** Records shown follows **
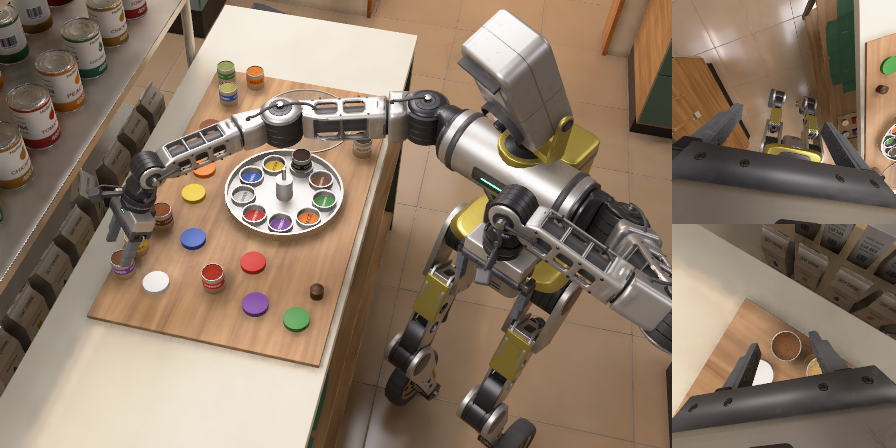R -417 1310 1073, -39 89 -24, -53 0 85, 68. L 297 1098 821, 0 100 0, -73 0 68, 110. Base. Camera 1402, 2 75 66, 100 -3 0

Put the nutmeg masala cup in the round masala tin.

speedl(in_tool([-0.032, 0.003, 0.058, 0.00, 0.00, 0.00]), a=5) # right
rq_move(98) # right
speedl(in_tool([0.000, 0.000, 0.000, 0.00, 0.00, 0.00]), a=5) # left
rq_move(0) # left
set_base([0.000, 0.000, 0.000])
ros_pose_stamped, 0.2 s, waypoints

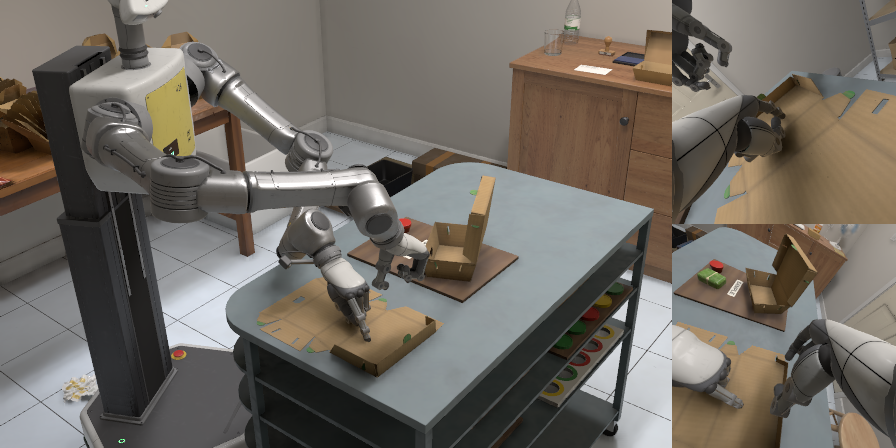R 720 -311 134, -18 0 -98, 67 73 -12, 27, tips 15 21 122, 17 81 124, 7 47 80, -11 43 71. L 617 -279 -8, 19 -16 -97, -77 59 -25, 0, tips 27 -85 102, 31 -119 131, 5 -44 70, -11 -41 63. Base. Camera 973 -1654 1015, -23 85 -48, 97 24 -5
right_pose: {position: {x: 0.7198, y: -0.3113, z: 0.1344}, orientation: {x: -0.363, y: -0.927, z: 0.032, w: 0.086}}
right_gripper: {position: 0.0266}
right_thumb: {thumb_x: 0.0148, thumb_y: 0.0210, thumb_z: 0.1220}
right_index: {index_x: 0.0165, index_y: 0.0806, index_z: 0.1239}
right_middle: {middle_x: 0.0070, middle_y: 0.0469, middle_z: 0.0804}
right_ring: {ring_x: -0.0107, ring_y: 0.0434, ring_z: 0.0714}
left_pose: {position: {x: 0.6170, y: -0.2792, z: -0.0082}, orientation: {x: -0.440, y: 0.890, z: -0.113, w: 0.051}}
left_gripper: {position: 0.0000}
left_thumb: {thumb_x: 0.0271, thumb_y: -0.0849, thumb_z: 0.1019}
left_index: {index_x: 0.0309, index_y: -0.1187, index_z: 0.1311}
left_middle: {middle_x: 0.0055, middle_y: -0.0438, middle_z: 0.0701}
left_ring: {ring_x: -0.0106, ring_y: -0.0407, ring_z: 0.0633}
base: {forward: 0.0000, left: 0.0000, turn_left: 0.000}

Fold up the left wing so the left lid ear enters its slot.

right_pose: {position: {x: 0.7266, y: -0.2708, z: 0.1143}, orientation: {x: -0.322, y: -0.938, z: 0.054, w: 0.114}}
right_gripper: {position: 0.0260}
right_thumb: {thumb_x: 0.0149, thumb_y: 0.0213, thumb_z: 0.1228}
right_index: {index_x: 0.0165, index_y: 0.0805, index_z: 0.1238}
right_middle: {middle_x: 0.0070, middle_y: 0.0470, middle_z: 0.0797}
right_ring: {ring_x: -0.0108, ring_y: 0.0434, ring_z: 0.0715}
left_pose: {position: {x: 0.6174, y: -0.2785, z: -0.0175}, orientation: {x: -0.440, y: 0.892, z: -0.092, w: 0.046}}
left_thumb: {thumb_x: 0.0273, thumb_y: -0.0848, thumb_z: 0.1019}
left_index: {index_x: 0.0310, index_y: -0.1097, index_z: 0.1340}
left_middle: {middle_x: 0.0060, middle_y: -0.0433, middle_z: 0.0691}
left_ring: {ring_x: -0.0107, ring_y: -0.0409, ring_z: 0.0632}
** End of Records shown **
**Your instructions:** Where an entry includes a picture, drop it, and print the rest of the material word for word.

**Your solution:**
R -417 1310 1073, -39 89 -24, -53 0 85, 68. L 297 1098 821, 0 100 0, -73 0 68, 110. Base. Camera 1402, 2 75 66, 100 -3 0

Put the nutmeg masala cup in the round masala tin.

speedl(in_tool([-0.032, 0.003, 0.058, 0.00, 0.00, 0.00]), a=5) # right
rq_move(98) # right
speedl(in_tool([0.000, 0.000, 0.000, 0.00, 0.00, 0.00]), a=5) # left
rq_move(0) # left
set_base([0.000, 0.000, 0.000])
ros_pose_stamped, 0.2 s, waypoints

R 720 -311 134, -18 0 -98, 67 73 -12, 27, tips 15 21 122, 17 81 124, 7 47 80, -11 43 71. L 617 -279 -8, 19 -16 -97, -77 59 -25, 0, tips 27 -85 102, 31 -119 131, 5 -44 70, -11 -41 63. Base. Camera 973 -1654 1015, -23 85 -48, 97 24 -5
right_pose: {position: {x: 0.7198, y: -0.3113, z: 0.1344}, orientation: {x: -0.363, y: -0.927, z: 0.032, w: 0.086}}
right_gripper: {position: 0.0266}
right_thumb: {thumb_x: 0.0148, thumb_y: 0.0210, thumb_z: 0.1220}
right_index: {index_x: 0.0165, index_y: 0.0806, index_z: 0.1239}
right_middle: {middle_x: 0.0070, middle_y: 0.0469, middle_z: 0.0804}
right_ring: {ring_x: -0.0107, ring_y: 0.0434, ring_z: 0.0714}
left_pose: {position: {x: 0.6170, y: -0.2792, z: -0.0082}, orientation: {x: -0.440, y: 0.890, z: -0.113, w: 0.051}}
left_gripper: {position: 0.0000}
left_thumb: {thumb_x: 0.0271, thumb_y: -0.0849, thumb_z: 0.1019}
left_index: {index_x: 0.0309, index_y: -0.1187, index_z: 0.1311}
left_middle: {middle_x: 0.0055, middle_y: -0.0438, middle_z: 0.0701}
left_ring: {ring_x: -0.0106, ring_y: -0.0407, ring_z: 0.0633}
base: {forward: 0.0000, left: 0.0000, turn_left: 0.000}

Fold up the left wing so the left lid ear enters its slot.

right_pose: {position: {x: 0.7266, y: -0.2708, z: 0.1143}, orientation: {x: -0.322, y: -0.938, z: 0.054, w: 0.114}}
right_gripper: {position: 0.0260}
right_thumb: {thumb_x: 0.0149, thumb_y: 0.0213, thumb_z: 0.1228}
right_index: {index_x: 0.0165, index_y: 0.0805, index_z: 0.1238}
right_middle: {middle_x: 0.0070, middle_y: 0.0470, middle_z: 0.0797}
right_ring: {ring_x: -0.0108, ring_y: 0.0434, ring_z: 0.0715}
left_pose: {position: {x: 0.6174, y: -0.2785, z: -0.0175}, orientation: {x: -0.440, y: 0.892, z: -0.092, w: 0.046}}
left_thumb: {thumb_x: 0.0273, thumb_y: -0.0848, thumb_z: 0.1019}
left_index: {index_x: 0.0310, index_y: -0.1097, index_z: 0.1340}
left_middle: {middle_x: 0.0060, middle_y: -0.0433, middle_z: 0.0691}
left_ring: {ring_x: -0.0107, ring_y: -0.0409, ring_z: 0.0632}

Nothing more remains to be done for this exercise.